I wonder, what does this say about them? What does it say about us?
April 11th, 2010
I’ve been in Japan for the past week and change now, and I haven’t had as much time as I’d like to post. It’s been a wonderful experience, and I hope to come back in the future.

A detective stopped me in the Akihabara police station and asked to see my identification, but he seemed to lose interest almost immediately once I took it out, and he only gave it a cursory glance-over. I couldn’t understand why he did that, until later when I was fishing around for my rail pass. If I have a particularly large load in my upper left pockets, I realized, my jacket makes it look a little like I’m wearing a shoulder holster. Handguns are highly illegal in Japan, so naturally I think he felt compelled to investigate. Really that was a very clever trick – he stood off to the side slightly while I did this, enough to get a look into my jacket and see that the bulge was just a pocket full of wallet, papers, and other random bits that tourists pick up. It stayed low-key, he was in full control the whole time, and I didn’t even realize he thought something was wrong until much afterwards.

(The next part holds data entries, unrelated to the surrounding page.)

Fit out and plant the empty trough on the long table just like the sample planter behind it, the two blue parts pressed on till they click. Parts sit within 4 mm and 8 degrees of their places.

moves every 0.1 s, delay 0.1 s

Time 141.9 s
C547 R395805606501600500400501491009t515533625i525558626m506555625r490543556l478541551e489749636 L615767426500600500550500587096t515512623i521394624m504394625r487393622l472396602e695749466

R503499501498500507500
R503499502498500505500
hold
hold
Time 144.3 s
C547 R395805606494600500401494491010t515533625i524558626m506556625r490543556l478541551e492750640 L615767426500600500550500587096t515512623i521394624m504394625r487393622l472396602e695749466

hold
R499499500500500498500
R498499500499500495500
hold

A few days later, on a much lighter note, I visited an onsen bath, about an hour south of Tokyo proper. The hostess mistook me for a girl at first and nearly handed me a key to the women’s locker room. She caught herself in time. It’s not the first time that’s happened to me, and I’m used to laughing it off (really I think it’s a nice sort of compliment).
It’s been a little bit of a whirlwind overview tour, and I’m still a bit shocked that it’s coming to an end. Right now it’s some ungodly-o-clock and I’ve been traveling all day, so I’ll post more pictures when I get a chance.